Enhancing A/B Testing at DoorDash with Multi-Armed Bandits
Briefly

"While experimentation is essential, traditional A/B testing can be excessively slow and expensive, according to DoorDash engineers Caixia Huang and Alex Weinstein. To address these limitations, they adopted a "multi-armed bandits" (MAB) approach to optimize their experiments. When running experiments, organizations aim to minimize the opportunity cost, or regret, caused by serving the less effective variants to a subset of the user base."
"For our purposes, this strategy allocates experimental traffic toward better-performing variants based on ongoing feedback collected during the experiment. The core idea is that an automated MAB agent continuously selects from a pool of actions, or arms, to maximize a defined reward, while simultaneously learning from user feedback in subsequent iterations. This strategy enables a balance between exploration, i.e., learning about all candidate options, and exploitation, i.e., prioritizing the best‑performing options as they emerge, until the experiment converges on the best option."

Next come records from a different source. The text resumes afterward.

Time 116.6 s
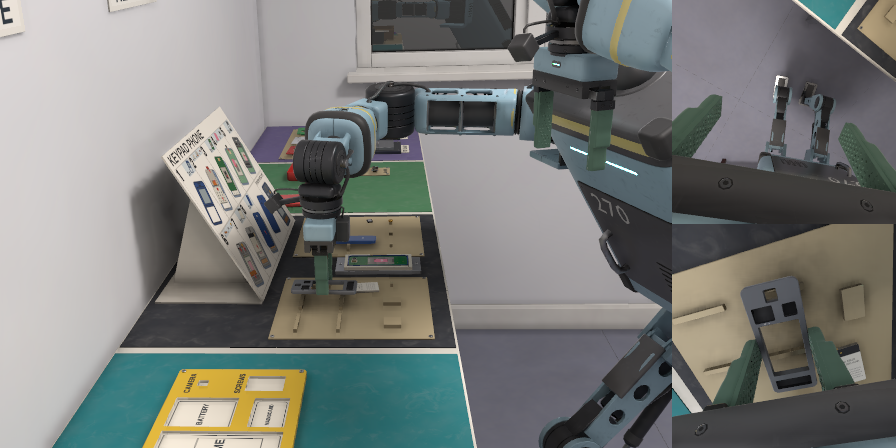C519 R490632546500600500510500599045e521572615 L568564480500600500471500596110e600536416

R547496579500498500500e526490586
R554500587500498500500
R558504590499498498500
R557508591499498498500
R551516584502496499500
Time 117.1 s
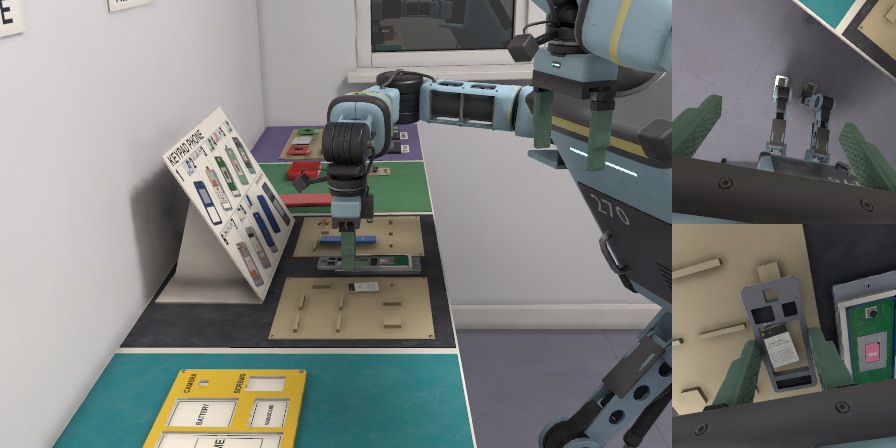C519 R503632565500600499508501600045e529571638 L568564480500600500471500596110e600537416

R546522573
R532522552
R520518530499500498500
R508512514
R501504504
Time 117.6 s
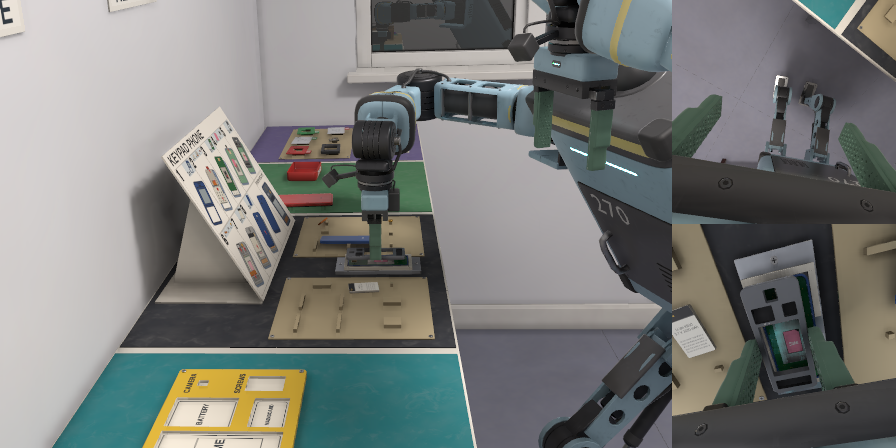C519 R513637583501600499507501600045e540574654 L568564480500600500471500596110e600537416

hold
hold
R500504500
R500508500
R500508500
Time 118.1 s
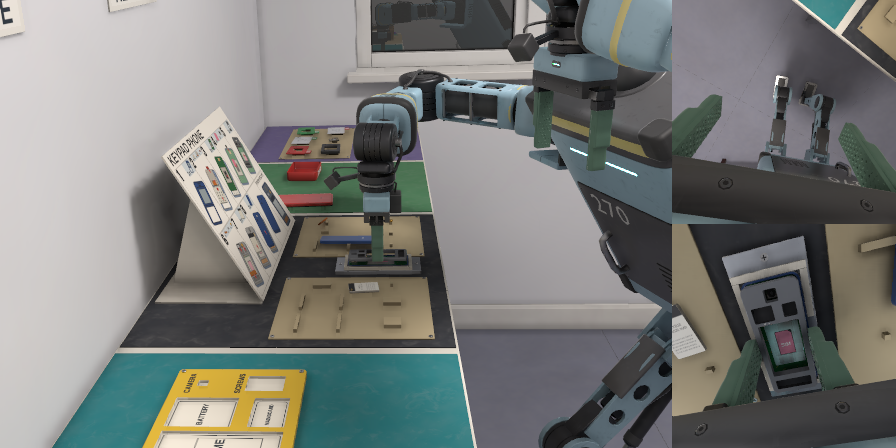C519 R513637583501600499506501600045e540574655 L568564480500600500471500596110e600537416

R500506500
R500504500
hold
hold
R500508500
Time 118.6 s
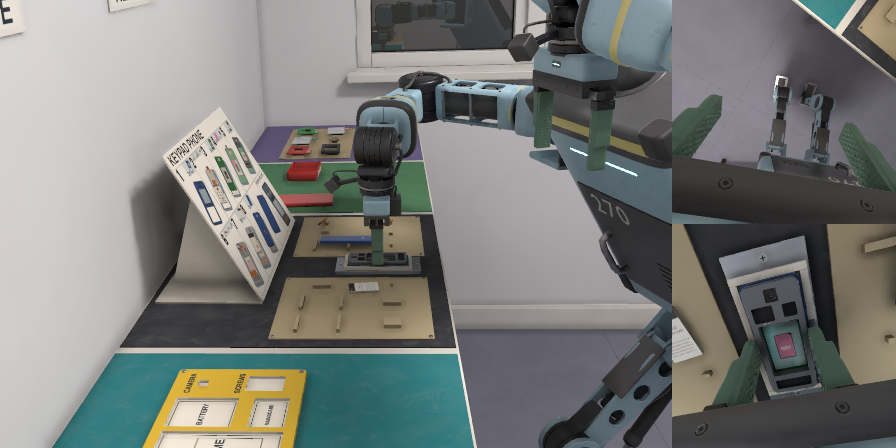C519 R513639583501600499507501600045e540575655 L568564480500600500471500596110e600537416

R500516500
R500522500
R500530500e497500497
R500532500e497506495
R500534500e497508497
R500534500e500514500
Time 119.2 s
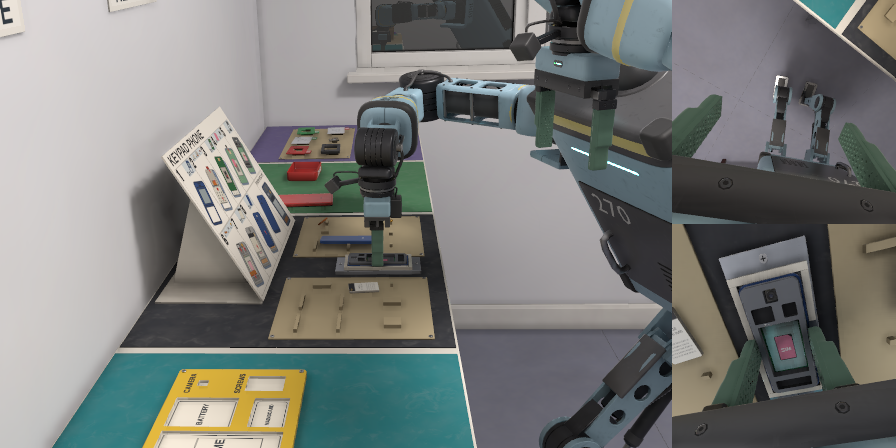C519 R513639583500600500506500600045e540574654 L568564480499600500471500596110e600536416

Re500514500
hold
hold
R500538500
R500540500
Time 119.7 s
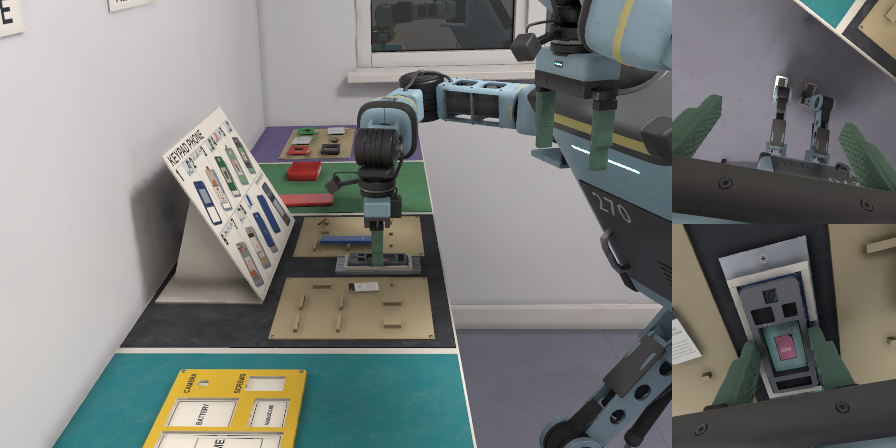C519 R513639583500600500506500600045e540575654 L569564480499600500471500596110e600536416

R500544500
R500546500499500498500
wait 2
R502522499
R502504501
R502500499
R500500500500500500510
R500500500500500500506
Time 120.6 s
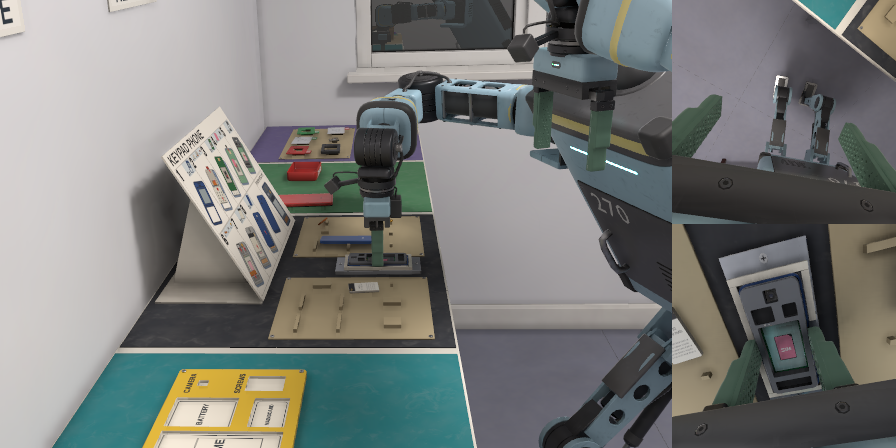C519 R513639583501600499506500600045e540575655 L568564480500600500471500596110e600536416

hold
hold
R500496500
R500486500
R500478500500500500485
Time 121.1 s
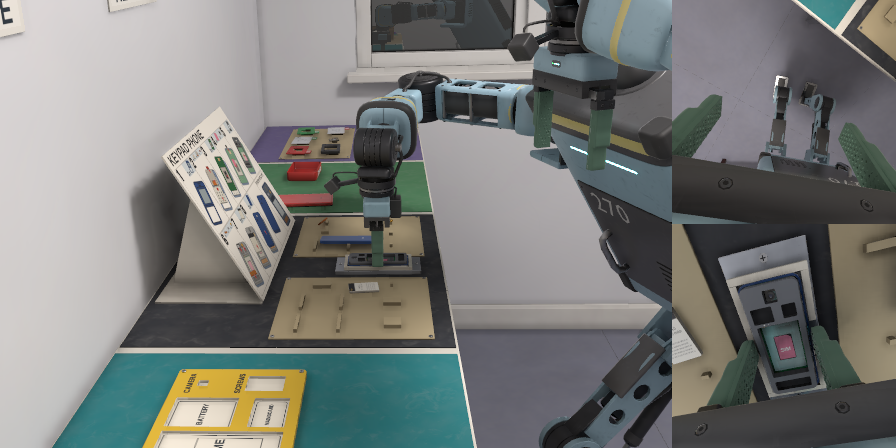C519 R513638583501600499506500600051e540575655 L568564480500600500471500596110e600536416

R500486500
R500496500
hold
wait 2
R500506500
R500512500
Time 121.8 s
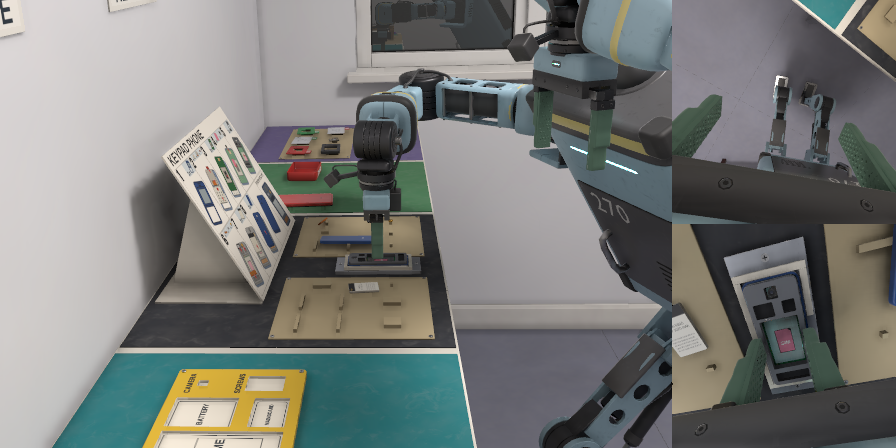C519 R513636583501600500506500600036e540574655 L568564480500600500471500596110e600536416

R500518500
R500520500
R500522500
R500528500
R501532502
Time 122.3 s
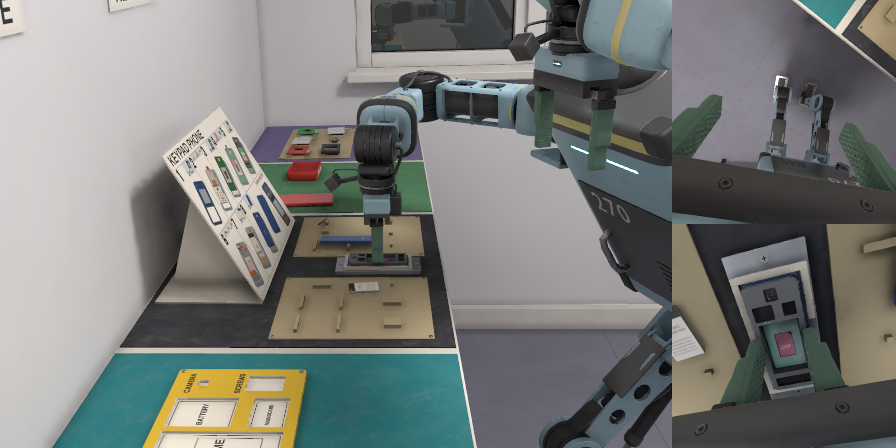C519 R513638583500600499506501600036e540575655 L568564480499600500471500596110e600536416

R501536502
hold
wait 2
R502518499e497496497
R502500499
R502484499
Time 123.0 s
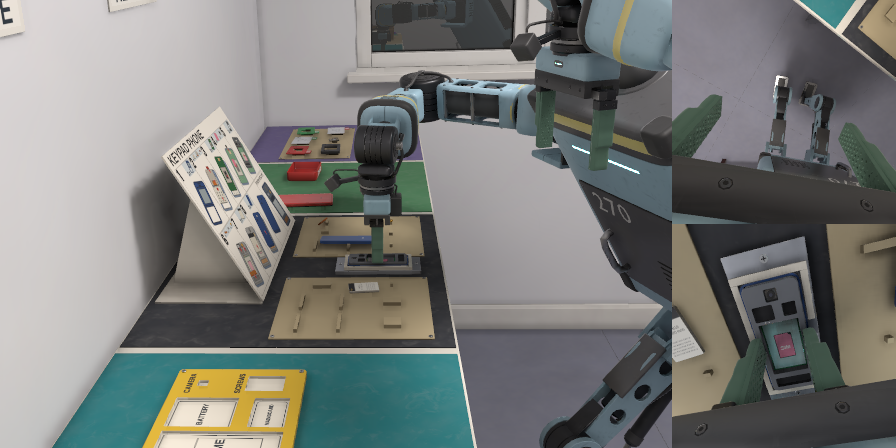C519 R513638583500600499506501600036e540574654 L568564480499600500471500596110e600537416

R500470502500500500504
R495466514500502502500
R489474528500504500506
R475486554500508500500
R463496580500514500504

Traditional A/B testing uses fixed traffic splits and predetermined sample sizes that remain unchanged throughout experiments, causing continued exposure to inferior variants even after a clear winner emerges. Opportunity cost, or regret, compounds as the number of concurrent experiments increases, incentivizing sequential runs and slowing iteration. Multi-armed bandit (MAB) methods adaptively allocate traffic toward better-performing variants based on ongoing feedback. An automated MAB agent repeatedly selects among actions to maximize a defined reward while learning from user feedback, balancing exploration and exploitation until the experiment converges on the best option, reducing waste and accelerating learning.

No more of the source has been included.